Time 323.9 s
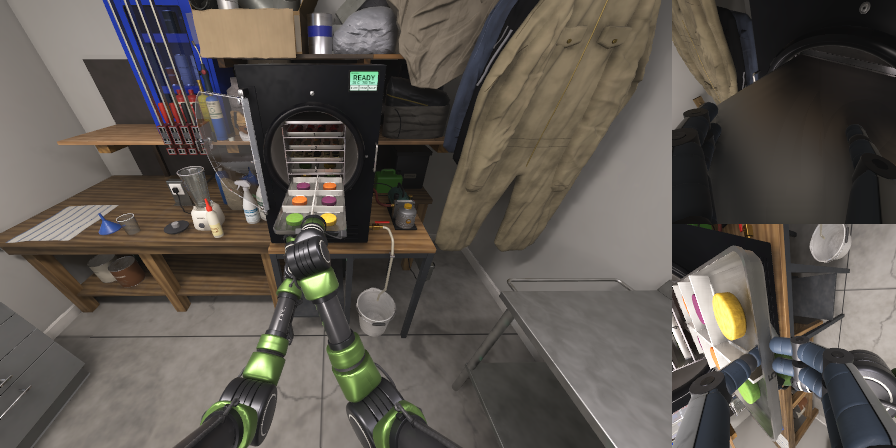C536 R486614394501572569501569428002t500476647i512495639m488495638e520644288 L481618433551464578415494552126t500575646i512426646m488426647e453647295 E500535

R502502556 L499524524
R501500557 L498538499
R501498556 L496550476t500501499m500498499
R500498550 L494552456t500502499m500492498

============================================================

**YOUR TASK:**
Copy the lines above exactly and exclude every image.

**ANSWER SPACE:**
Time 323.9 s
C536 R486614394501572569501569428002t500476647i512495639m488495638e520644288 L481618433551464578415494552126t500575646i512426646m488426647e453647295 E500535

R502502556 L499524524
R501500557 L498538499
R501498556 L496550476t500501499m500498499
R500498550 L494552456t500502499m500492498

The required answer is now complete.